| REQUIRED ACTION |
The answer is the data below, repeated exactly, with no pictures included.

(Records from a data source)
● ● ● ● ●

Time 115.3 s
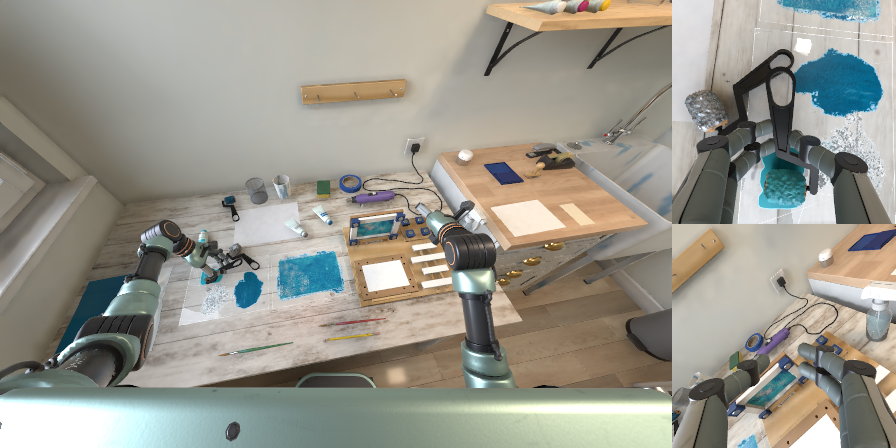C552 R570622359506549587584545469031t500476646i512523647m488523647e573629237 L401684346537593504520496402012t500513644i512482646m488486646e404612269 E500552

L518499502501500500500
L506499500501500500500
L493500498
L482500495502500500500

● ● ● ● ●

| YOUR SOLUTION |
Time 115.3 s
C552 R570622359506549587584545469031t500476646i512523647m488523647e573629237 L401684346537593504520496402012t500513644i512482646m488486646e404612269 E500552

L518499502501500500500
L506499500501500500500
L493500498
L482500495502500500500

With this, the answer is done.